Ce qui va provoquer la plus grande révolution de l’histoire de l’humanité commence ainsi de manière tout ordinaire. Un ancien artisan, un homme comme les autres, sans titres et sans aucun appui de personne, circule à travers les villages et, à l’occasion des rencontres, il interpelle les gens et leur parle. Il opérera bien quelques guérisons mais son activité essentielle sera toujours de parler, de s’adresser au petit peuple, de dialoguer. Et cette parole va devenir la Bonne Nouvelle pour le monde.

Et Matthieu commente en notant que, de la sorte, s’accomplit une ancienne prophétie :

« Galilée, carrefour des nations : le peuple qui habitait dans les ténèbres, dans le pays de l’ombre et de la mort, voit se lever une grande lumière ».

Jouets des circonstances, emportés par le flux des événements, perdus dans un monde aux prises avec le mal, les hommes vivaient dans la nuit de l’angoisse et sous la tyrannie de la mort. L’évangile tout à coup jaillit comme le premier rayon de l’aurore.

Et un jour, passant au bord du lac, Jésus reconnaît des jeunes gens qu’il avait connus naguère près de Jean-Baptiste et qui étaient en train de pêcher. Il les appelle :

« Je ferai de vous des pêcheurs d’hommes » : aussitôt, laissant tout, ils suivent Jésus ».

Jésus n’a pas choisi des riches, des intellectuels, des nobles mais des jeunes du peuple. Et il va leur apprendre que la tragédie, c’est que les hommes se noient dans le désespoir, dans les tempêtes des conflits et des injustices. Il faut sauver l’homme.

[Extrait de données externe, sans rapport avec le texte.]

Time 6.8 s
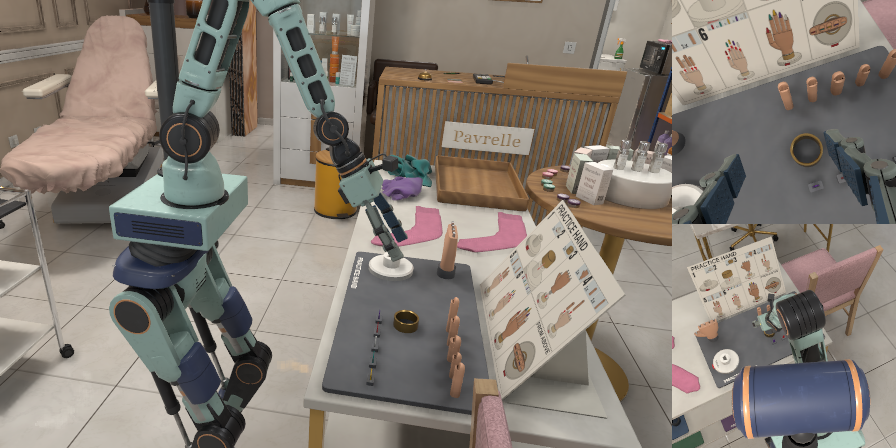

« Jésus parcourait toute la Galilée, enseignait dans les synagogues, proclamait la Bonne Nouvelle du Royaume, il guérissait des malades »

Les grands de ce monde n’ont rien su de tout cela, les gens ont préféré aller au théâtre ou aux jeux du stade. Mais l’aurore jetait ses premiers feux et la lumière de Jésus allait éclairer le monde entier.

En ce « Dimanche de la Parole de Dieu », il importe beaucoup que nous méditions sur cet évangile.

Dans une société bombardée par les nouvelles, emportée à toute vitesse dans le bling-bling insensé et la course à la possession, à la consommation, à la jouissance, sommes-nous émerveillés par cette Parole de Dieu qui nous apporte Vie et Lumière ?

Sommes-nous ravis d’avoir reçu cette Bonne Nouvelle qui nous sauve de la noyade, qui nous éclaire dans notre nuit, qui nous rassemble dans un monde déchiré ?

Acceptons-nous d’être des baptisés qui ont reçu l’appel et qui sont persuadés de l’urgence de répandre cet Evangile ? « Venez derrière moi » ne signifie pas entrer au séminaire ou au couvent. Mais faire effort de vivre comme Jésus, de suivre ses instructions, et, dans l’ordinaire des rencontres, annoncer l’extraordinaire de la Bonne Nouvelle.

Ce « Dimanche de la Parole » nous révèle que la petite heure de la messe dominicale peut éclairer toutes les heures de la semaine. Que l’Evangile n’est pas une petite histoire que l’on oublie dès que l’on sort. Qu’il doit se garder en mémoire, être médité et réfléchi afin d’en pénétrer l’infinie richesse. « Parle, Seigneur, ton serviteur écoute ».

Le Seigneur, par sa Parole, nous apprend le chemin du bonheur ; par son Pain, cette Parole s’assimile à nous et nous remplit de force pour relever les défis du monde.